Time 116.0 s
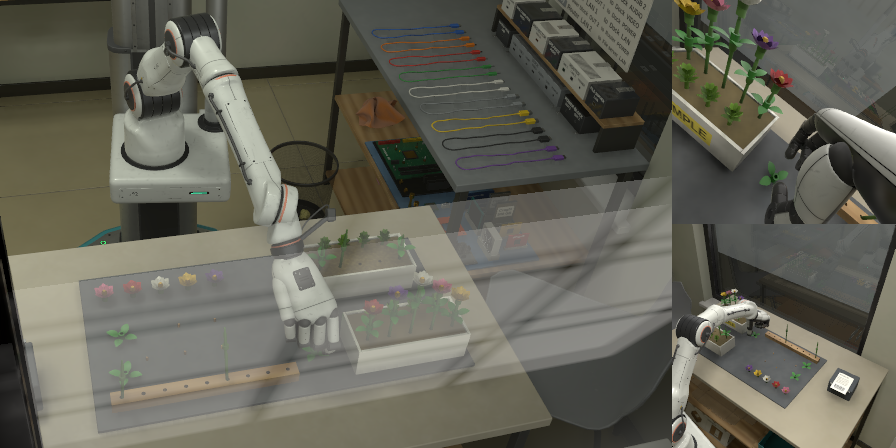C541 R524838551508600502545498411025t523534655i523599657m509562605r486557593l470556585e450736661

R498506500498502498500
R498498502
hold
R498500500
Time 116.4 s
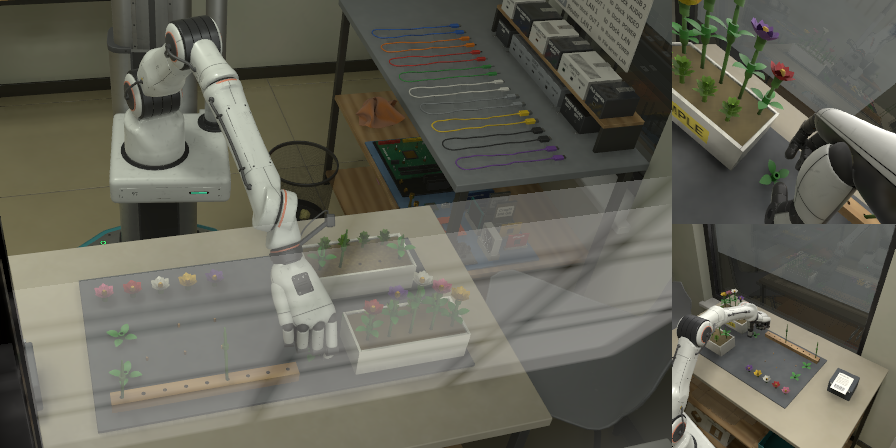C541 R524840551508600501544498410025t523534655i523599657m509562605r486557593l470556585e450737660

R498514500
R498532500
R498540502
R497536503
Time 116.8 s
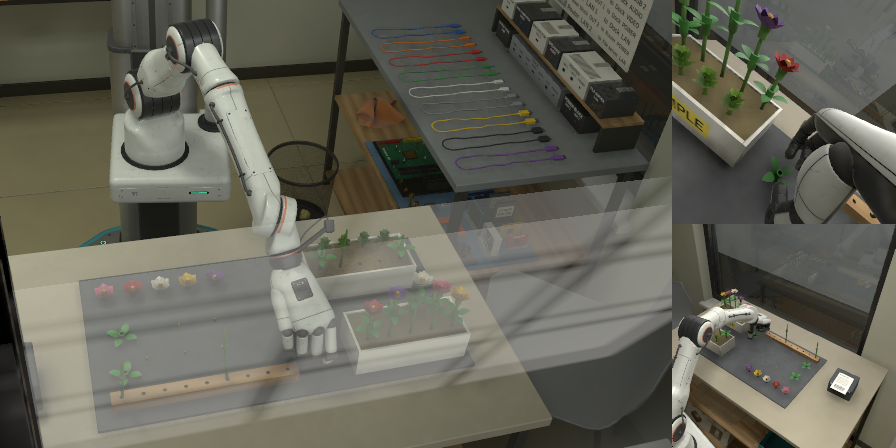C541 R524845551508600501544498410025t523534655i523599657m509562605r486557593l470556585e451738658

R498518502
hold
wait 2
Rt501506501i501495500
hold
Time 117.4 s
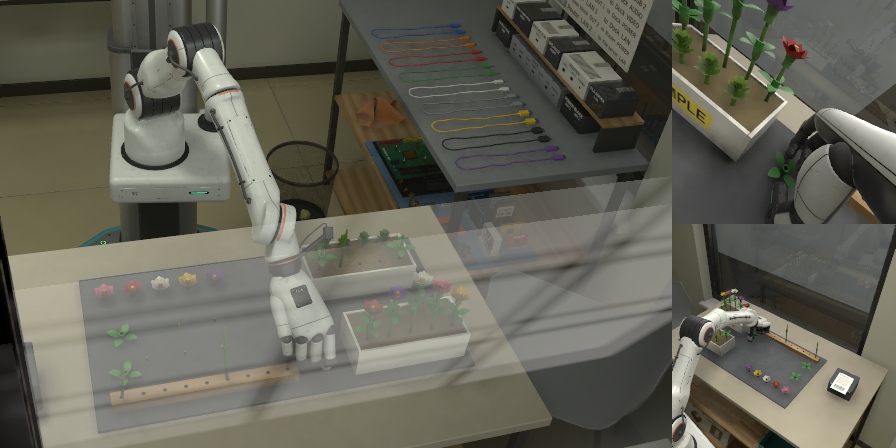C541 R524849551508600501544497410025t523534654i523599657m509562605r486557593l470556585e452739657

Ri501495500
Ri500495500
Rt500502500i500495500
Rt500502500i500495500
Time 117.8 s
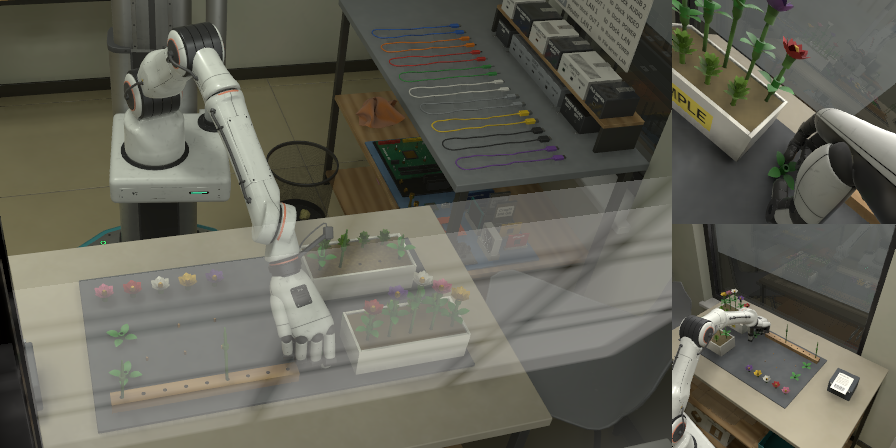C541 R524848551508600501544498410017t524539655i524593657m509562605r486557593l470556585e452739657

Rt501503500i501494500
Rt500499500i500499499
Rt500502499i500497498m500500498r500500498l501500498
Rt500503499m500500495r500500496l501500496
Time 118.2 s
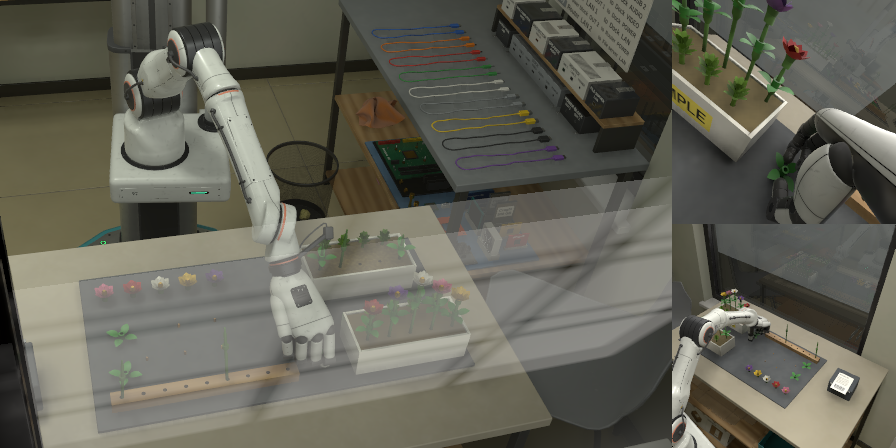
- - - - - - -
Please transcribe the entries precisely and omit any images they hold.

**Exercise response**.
Time 116.0 s
C541 R524838551508600502545498411025t523534655i523599657m509562605r486557593l470556585e450736661

R498506500498502498500
R498498502
hold
R498500500
Time 116.4 s
C541 R524840551508600501544498410025t523534655i523599657m509562605r486557593l470556585e450737660

R498514500
R498532500
R498540502
R497536503
Time 116.8 s
C541 R524845551508600501544498410025t523534655i523599657m509562605r486557593l470556585e451738658

R498518502
hold
wait 2
Rt501506501i501495500
hold
Time 117.4 s
C541 R524849551508600501544497410025t523534654i523599657m509562605r486557593l470556585e452739657

Ri501495500
Ri500495500
Rt500502500i500495500
Rt500502500i500495500
Time 117.8 s
C541 R524848551508600501544498410017t524539655i524593657m509562605r486557593l470556585e452739657

Rt501503500i501494500
Rt500499500i500499499
Rt500502499i500497498m500500498r500500498l501500498
Rt500503499m500500495r500500496l501500496
Time 118.2 s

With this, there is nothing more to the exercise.